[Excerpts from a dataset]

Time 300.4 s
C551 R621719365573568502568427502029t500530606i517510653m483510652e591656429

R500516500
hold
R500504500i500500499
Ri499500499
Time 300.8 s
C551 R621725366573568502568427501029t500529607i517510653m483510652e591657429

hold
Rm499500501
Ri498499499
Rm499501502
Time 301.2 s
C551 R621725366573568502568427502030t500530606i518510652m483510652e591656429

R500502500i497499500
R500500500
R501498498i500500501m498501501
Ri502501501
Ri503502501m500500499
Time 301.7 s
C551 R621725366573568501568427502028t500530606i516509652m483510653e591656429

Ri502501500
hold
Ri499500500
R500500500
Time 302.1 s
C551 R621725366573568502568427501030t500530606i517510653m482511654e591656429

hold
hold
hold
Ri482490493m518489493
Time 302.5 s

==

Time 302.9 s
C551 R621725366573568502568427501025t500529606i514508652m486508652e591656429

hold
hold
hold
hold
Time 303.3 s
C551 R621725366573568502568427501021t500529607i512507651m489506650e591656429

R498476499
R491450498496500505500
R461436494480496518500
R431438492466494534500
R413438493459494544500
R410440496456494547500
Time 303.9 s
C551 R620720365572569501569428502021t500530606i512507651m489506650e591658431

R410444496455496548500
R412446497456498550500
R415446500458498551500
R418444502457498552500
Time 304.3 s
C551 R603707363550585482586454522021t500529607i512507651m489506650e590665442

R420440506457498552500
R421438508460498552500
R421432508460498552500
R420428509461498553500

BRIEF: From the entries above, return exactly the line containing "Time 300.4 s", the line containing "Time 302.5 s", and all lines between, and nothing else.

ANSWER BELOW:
Time 300.4 s
C551 R621719365573568502568427502029t500530606i517510653m483510652e591656429

R500516500
hold
R500504500i500500499
Ri499500499
Time 300.8 s
C551 R621725366573568502568427501029t500529607i517510653m483510652e591657429

hold
Rm499500501
Ri498499499
Rm499501502
Time 301.2 s
C551 R621725366573568502568427502030t500530606i518510652m483510652e591656429

R500502500i497499500
R500500500
R501498498i500500501m498501501
Ri502501501
Ri503502501m500500499
Time 301.7 s
C551 R621725366573568501568427502028t500530606i516509652m483510653e591656429

Ri502501500
hold
Ri499500500
R500500500
Time 302.1 s
C551 R621725366573568502568427501030t500530606i517510653m482511654e591656429

hold
hold
hold
Ri482490493m518489493
Time 302.5 s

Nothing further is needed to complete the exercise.